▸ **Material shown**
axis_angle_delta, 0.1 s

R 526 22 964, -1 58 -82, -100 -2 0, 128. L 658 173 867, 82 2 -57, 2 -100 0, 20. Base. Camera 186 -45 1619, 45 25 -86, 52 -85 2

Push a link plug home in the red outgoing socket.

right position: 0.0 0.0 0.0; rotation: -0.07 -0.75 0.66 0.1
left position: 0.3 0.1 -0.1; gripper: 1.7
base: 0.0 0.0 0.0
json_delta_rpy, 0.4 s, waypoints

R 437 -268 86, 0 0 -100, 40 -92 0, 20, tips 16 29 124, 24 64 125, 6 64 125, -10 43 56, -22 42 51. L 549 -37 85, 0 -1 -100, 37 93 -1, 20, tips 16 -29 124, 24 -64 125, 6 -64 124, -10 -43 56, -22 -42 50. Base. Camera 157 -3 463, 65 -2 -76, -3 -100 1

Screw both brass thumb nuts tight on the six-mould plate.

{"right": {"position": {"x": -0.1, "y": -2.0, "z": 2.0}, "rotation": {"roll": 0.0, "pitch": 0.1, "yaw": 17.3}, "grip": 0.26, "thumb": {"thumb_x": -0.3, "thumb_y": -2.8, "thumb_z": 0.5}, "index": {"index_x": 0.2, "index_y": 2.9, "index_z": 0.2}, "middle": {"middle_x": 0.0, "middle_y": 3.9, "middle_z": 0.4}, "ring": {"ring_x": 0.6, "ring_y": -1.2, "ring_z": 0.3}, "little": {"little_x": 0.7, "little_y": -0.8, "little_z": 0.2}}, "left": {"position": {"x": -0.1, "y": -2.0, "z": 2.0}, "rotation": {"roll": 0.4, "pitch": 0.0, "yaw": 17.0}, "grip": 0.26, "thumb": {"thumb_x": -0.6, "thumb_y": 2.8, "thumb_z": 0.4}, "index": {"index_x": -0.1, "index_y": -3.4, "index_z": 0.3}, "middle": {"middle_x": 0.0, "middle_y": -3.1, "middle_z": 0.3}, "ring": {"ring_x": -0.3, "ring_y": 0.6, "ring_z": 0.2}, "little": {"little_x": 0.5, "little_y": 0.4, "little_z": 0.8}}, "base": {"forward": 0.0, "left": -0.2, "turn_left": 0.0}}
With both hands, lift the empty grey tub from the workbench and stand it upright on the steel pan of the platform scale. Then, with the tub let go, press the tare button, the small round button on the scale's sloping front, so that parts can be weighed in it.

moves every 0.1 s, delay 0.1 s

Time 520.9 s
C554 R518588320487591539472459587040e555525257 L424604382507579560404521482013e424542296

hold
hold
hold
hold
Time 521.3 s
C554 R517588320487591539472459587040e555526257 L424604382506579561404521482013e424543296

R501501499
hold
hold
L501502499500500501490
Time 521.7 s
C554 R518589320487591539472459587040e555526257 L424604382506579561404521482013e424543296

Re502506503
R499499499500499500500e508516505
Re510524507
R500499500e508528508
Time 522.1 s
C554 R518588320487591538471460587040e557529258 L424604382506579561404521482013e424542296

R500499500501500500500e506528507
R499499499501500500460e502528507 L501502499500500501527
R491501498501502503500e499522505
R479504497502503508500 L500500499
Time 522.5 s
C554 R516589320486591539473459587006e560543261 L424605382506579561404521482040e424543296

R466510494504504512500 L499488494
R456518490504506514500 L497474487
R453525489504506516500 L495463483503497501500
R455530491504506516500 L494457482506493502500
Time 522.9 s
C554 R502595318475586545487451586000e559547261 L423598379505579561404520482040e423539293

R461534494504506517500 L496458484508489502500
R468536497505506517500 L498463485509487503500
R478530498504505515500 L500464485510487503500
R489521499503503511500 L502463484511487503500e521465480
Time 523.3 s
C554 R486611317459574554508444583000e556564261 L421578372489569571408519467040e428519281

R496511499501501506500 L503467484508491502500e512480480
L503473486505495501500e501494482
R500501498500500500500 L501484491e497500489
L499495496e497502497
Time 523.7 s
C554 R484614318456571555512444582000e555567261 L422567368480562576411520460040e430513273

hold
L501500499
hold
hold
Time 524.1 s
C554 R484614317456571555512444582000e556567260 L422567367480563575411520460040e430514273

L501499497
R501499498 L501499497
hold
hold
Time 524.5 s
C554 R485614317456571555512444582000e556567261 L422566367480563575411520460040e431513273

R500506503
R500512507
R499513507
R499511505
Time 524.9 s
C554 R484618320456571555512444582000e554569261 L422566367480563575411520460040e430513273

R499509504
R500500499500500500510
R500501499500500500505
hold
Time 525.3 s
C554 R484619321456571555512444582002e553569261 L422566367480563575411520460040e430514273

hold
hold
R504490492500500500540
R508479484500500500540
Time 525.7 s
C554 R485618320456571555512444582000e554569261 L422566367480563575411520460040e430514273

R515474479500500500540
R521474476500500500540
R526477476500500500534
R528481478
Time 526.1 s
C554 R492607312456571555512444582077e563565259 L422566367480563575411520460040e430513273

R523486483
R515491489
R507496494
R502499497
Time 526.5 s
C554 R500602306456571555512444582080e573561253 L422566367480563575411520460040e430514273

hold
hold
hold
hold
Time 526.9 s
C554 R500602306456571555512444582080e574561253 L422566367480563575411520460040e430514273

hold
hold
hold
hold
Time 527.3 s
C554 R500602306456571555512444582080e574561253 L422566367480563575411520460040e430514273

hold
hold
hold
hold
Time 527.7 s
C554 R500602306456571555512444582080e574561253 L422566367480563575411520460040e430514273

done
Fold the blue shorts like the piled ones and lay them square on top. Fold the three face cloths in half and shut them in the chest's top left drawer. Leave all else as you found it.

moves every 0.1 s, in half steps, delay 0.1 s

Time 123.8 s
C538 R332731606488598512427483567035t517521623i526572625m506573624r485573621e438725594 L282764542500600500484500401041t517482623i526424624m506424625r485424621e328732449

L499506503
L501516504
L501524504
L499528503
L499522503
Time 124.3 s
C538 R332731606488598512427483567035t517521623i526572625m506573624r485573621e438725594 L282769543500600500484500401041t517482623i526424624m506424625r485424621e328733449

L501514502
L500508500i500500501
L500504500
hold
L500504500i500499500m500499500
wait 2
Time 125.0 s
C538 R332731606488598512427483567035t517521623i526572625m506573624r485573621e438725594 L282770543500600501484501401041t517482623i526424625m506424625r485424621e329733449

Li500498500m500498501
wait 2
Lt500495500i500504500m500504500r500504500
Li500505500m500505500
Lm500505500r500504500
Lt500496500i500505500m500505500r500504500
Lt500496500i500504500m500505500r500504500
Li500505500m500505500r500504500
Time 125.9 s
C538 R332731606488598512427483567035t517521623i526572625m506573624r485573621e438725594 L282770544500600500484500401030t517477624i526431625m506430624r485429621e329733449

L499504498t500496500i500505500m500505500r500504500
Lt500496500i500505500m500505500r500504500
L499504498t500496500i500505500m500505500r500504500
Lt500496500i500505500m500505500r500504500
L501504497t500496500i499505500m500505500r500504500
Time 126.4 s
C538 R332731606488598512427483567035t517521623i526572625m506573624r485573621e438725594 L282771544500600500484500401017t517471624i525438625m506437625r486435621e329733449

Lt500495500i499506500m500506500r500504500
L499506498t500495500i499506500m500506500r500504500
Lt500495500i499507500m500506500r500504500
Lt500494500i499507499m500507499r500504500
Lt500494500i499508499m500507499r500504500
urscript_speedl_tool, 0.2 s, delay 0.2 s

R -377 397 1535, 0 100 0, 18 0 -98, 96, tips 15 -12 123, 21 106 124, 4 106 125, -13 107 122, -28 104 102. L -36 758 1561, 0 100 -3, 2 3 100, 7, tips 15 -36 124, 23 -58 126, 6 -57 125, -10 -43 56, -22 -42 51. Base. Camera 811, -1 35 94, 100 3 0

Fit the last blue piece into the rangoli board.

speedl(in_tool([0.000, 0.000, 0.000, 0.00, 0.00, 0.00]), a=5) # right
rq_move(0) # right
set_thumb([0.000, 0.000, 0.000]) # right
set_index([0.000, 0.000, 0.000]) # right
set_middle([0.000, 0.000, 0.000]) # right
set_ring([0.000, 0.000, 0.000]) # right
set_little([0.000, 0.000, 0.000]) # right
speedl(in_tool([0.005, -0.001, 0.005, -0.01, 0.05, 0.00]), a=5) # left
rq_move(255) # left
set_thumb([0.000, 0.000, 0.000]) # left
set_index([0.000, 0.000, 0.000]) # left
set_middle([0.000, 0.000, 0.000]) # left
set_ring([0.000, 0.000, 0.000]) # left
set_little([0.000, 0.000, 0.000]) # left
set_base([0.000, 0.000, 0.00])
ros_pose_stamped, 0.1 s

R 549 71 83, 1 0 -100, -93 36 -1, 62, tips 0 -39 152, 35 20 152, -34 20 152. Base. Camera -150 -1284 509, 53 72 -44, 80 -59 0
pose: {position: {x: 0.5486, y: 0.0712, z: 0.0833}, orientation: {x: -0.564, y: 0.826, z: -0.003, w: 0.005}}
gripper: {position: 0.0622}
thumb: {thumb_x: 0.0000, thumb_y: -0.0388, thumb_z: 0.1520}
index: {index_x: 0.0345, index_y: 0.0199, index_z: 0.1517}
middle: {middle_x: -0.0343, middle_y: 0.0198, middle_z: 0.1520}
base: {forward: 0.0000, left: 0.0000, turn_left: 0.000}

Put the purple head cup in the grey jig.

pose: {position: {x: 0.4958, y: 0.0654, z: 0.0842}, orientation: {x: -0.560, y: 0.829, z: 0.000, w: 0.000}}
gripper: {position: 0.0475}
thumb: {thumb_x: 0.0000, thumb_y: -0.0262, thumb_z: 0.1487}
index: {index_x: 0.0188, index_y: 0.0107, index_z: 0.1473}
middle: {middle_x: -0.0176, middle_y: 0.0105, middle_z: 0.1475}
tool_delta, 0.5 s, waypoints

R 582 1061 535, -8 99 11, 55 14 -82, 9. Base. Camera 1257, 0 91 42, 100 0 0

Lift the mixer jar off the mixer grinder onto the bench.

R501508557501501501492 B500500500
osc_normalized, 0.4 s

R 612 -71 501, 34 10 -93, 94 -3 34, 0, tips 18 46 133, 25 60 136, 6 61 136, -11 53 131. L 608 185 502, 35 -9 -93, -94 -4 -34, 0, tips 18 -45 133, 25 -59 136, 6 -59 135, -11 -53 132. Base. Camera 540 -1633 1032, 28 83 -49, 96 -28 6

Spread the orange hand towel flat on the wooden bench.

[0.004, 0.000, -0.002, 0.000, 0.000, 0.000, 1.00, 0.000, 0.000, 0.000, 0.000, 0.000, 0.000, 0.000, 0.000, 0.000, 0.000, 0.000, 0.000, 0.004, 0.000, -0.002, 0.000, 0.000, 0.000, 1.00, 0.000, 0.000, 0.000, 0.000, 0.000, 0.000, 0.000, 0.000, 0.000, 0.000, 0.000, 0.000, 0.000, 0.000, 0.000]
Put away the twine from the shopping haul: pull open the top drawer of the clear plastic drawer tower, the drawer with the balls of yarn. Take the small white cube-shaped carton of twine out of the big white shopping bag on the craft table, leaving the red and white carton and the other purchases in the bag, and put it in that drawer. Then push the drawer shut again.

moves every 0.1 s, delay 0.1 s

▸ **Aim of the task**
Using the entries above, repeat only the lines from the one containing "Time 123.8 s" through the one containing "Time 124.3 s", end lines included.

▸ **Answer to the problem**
Time 123.8 s
C538 R332731606488598512427483567035t517521623i526572625m506573624r485573621e438725594 L282764542500600500484500401041t517482623i526424624m506424625r485424621e328732449

L499506503
L501516504
L501524504
L499528503
L499522503
Time 124.3 s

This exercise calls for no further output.